The boy closed a finger and with its knuckle shoved the glasses to the bridge of his nose, squinting up at what looked like a half-real apparition before him. For the warmth of her vocals and the cool touch of her hand he was comforted.

"I dun wanna now"

He shrugged and looked away. To herself, she remarked how old he seemed. It was true that nature could shape a soul.

"Why?"

He smiled up at her as if to say "come on, missus" and then laughed a bit and dug his shoe into the ground. She bent down and hugged him. They were like that for longer than they had wanted to.

Need was a tenacious attribute, no matter the person.

Sapphyre

Date: 2007-09-25 02:42 EST
With her fingers she knit dandelion wreaths. With her heart she sent missives. With her arrow she spent wishes. With her eyes she called lightning.

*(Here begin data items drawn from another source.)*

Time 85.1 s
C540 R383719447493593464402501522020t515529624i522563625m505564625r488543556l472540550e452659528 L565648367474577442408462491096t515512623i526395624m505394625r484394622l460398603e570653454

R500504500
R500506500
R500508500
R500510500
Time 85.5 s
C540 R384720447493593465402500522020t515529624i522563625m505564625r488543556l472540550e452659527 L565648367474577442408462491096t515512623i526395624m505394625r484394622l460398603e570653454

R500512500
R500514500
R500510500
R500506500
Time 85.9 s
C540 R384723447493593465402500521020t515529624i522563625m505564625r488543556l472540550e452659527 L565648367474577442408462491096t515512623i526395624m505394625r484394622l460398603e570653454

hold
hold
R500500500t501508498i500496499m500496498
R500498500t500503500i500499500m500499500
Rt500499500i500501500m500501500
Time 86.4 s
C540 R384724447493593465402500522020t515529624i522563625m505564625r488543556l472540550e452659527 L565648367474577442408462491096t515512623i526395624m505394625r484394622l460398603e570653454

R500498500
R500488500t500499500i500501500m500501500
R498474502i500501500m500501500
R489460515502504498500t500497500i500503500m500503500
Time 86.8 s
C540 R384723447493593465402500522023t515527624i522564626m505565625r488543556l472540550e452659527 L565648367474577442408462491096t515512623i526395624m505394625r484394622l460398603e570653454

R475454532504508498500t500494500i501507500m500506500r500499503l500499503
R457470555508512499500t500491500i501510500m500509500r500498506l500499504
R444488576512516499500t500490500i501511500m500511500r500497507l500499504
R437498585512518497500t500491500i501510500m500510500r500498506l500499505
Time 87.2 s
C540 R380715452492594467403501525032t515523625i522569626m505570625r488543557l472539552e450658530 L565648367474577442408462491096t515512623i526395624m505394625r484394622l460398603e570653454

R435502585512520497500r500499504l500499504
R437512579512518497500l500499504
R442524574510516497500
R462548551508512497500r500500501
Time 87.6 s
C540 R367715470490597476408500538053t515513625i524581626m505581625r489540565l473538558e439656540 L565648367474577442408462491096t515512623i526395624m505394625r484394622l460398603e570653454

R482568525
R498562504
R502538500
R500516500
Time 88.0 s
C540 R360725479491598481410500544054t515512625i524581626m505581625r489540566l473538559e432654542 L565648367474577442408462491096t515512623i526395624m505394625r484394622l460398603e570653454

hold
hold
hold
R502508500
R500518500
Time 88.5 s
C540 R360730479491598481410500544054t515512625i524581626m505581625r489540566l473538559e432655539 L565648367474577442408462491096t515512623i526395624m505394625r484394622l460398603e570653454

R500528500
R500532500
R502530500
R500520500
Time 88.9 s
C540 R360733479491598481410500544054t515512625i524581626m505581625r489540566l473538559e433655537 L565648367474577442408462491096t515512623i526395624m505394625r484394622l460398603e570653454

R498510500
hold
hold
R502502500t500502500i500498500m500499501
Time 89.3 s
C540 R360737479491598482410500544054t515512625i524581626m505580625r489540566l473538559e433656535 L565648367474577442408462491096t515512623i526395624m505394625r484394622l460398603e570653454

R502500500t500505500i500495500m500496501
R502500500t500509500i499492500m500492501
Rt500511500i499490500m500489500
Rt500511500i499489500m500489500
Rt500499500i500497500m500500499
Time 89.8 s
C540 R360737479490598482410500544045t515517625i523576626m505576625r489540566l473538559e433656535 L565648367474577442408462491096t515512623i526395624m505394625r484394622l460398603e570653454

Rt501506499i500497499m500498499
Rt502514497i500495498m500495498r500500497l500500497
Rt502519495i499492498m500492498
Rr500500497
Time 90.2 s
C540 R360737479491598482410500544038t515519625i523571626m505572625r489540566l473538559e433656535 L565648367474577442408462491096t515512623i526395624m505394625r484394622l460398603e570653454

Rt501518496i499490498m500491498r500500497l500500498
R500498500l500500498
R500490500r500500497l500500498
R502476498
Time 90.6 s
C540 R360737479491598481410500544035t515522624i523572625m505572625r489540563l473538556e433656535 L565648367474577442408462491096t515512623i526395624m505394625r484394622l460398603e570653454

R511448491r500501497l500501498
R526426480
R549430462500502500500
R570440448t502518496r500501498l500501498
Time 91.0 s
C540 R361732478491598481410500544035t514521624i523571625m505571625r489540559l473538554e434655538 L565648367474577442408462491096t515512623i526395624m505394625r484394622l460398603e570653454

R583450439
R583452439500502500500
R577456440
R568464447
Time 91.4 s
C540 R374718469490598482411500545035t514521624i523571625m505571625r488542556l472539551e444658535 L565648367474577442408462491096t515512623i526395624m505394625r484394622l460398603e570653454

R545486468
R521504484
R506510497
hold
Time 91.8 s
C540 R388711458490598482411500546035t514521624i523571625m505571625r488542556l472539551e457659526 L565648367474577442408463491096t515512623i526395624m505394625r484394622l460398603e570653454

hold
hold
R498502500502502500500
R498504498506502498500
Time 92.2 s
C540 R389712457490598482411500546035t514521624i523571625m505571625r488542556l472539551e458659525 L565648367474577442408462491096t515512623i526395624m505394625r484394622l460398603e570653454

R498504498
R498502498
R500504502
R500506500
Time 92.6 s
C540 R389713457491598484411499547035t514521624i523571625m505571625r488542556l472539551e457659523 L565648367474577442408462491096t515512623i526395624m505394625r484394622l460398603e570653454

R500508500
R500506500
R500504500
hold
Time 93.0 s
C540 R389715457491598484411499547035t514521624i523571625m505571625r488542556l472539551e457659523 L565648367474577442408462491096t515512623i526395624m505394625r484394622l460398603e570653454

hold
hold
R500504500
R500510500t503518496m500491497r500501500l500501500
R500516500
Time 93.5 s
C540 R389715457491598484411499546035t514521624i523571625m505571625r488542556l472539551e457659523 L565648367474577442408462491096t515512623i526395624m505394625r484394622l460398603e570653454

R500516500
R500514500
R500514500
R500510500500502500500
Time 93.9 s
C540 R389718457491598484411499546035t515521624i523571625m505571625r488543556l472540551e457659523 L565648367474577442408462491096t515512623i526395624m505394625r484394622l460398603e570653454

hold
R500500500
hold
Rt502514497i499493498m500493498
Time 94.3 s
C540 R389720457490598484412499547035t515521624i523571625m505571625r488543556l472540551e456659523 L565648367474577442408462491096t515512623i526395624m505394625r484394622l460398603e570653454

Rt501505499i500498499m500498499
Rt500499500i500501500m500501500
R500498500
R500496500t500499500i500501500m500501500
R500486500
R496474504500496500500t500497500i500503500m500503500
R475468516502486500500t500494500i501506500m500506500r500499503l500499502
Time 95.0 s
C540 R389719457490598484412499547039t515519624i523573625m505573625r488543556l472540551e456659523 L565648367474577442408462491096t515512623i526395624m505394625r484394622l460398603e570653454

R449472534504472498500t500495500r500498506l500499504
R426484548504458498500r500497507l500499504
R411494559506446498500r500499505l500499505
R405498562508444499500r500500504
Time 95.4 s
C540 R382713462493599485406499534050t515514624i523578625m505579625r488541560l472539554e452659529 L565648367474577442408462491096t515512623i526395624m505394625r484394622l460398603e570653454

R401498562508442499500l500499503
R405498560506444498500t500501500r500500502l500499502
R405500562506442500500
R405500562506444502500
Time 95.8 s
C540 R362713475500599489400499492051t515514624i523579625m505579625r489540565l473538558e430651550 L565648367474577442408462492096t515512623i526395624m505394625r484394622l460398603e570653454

She left Rhy'Din to spend some time on the sea, learn of it, from it.

Violet

Date: 2007-09-25 03:06 EST
I had been caught in a wind tunnel, quite a severe one, and when I landed I was not befriended or attacked, I was just a bent string, a person hanging lengthways over a branch. She took my hand and led me down a sunset road.

I don't even know her name, her real one, she refers to herself as Sapphyre.

I have seen the statue in her name, and it is because of her I have ever set foot on a boat. I am a stowaway, a lab rat, a marvelling man. I seek my sister friend, like I seek the sun when cold. It is, truly, that simple.